On Sunday, the 20th anniversary of a bombing in Jerusalem that killed nine people and wounded more than 80 others, the Palestinian Authority (PA) increased payments to the families of the imprisoned perpetrators.
In the midst of the Second Intifada, on July 31, 2002, an east Jerusalem-based Hamas cell carried out a bombing in the Mount Scopus campus cafeteria of Jerusalem’s Hebrew University.

Five of those killed were US citizens, in an attack that helped shape the Israeli-Palestinian conflict into what is it today.

In the 20 years since the bombing, the West Bank’s PA has paid the families of the attackers more than $2.5 million, in what some call rewards and others call allocations.
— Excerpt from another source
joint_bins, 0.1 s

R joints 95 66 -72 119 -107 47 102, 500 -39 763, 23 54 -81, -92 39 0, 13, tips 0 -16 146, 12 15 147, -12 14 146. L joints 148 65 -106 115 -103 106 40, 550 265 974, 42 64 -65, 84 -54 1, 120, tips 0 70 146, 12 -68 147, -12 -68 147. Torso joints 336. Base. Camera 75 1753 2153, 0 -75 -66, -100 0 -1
This month, as the convicted Palestinians reached their two-decade mark in prison, the PA is set to increase monthly payments to their families by 14.3 percent. Some see it as an automatic, incremental raise, while others consider it an active step to award terrorists for murder, in what is dubbed the “Pay to Slay” policy.
“It’s time for Israel to tell the international community that if you’re going to talk about peace and reach an agreement between Israel and the Palestinians, this cannot go on,” Dr. Emmanuel Navon, an international relations expert at Tel Aviv University, told i24NEWS.
“Even if we don’t talk right now about a political solution between Israel and the PA, as we talk about reducing the conflict and promoting common projects, this is just incompatible with the very concept of peace.”
Israel’s political and security cabinet on Sunday approved the deduction of approximately $176 million from the tax money that Israel collects for the PA, a recurrent response to payments to the families of prisoners and terrorists by Ramallah.